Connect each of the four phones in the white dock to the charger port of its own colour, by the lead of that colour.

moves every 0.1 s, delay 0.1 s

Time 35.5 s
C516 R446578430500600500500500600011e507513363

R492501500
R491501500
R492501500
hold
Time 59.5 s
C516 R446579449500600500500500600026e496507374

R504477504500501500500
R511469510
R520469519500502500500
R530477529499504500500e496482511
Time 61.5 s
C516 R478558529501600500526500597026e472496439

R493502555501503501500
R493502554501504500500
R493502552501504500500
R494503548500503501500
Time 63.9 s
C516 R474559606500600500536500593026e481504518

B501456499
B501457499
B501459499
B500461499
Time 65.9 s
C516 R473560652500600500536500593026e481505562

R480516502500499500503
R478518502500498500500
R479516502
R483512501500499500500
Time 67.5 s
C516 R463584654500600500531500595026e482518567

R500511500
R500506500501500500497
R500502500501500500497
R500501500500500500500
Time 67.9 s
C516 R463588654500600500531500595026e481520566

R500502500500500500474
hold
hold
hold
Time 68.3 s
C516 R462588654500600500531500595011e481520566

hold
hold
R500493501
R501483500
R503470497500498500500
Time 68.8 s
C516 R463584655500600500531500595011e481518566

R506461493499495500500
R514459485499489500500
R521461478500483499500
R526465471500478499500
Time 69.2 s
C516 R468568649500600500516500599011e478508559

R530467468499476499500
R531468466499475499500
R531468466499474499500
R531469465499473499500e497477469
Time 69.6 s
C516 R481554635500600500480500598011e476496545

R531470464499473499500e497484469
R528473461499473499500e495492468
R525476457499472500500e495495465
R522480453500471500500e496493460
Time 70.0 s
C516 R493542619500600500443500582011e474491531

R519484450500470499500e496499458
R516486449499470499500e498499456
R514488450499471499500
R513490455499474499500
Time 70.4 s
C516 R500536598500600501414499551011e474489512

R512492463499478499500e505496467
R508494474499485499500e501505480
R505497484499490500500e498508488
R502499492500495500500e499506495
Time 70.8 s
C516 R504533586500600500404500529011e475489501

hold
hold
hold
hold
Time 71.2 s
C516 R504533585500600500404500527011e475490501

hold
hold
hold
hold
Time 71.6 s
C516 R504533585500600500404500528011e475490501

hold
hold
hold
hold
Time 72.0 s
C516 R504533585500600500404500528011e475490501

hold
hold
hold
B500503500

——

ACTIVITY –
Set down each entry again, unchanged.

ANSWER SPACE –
Connect each of the four phones in the white dock to the charger port of its own colour, by the lead of that colour.

moves every 0.1 s, delay 0.1 s

Time 35.5 s
C516 R446578430500600500500500600011e507513363

R492501500
R491501500
R492501500
hold
Time 59.5 s
C516 R446579449500600500500500600026e496507374

R504477504500501500500
R511469510
R520469519500502500500
R530477529499504500500e496482511
Time 61.5 s
C516 R478558529501600500526500597026e472496439

R493502555501503501500
R493502554501504500500
R493502552501504500500
R494503548500503501500
Time 63.9 s
C516 R474559606500600500536500593026e481504518

B501456499
B501457499
B501459499
B500461499
Time 65.9 s
C516 R473560652500600500536500593026e481505562

R480516502500499500503
R478518502500498500500
R479516502
R483512501500499500500
Time 67.5 s
C516 R463584654500600500531500595026e482518567

R500511500
R500506500501500500497
R500502500501500500497
R500501500500500500500
Time 67.9 s
C516 R463588654500600500531500595026e481520566

R500502500500500500474
hold
hold
hold
Time 68.3 s
C516 R462588654500600500531500595011e481520566

hold
hold
R500493501
R501483500
R503470497500498500500
Time 68.8 s
C516 R463584655500600500531500595011e481518566

R506461493499495500500
R514459485499489500500
R521461478500483499500
R526465471500478499500
Time 69.2 s
C516 R468568649500600500516500599011e478508559

R530467468499476499500
R531468466499475499500
R531468466499474499500
R531469465499473499500e497477469
Time 69.6 s
C516 R481554635500600500480500598011e476496545

R531470464499473499500e497484469
R528473461499473499500e495492468
R525476457499472500500e495495465
R522480453500471500500e496493460
Time 70.0 s
C516 R493542619500600500443500582011e474491531

R519484450500470499500e496499458
R516486449499470499500e498499456
R514488450499471499500
R513490455499474499500
Time 70.4 s
C516 R500536598500600501414499551011e474489512

R512492463499478499500e505496467
R508494474499485499500e501505480
R505497484499490500500e498508488
R502499492500495500500e499506495
Time 70.8 s
C516 R504533586500600500404500529011e475489501

hold
hold
hold
hold
Time 71.2 s
C516 R504533585500600500404500527011e475490501

hold
hold
hold
hold
Time 71.6 s
C516 R504533585500600500404500528011e475490501

hold
hold
hold
hold
Time 72.0 s
C516 R504533585500600500404500528011e475490501

hold
hold
hold
B500503500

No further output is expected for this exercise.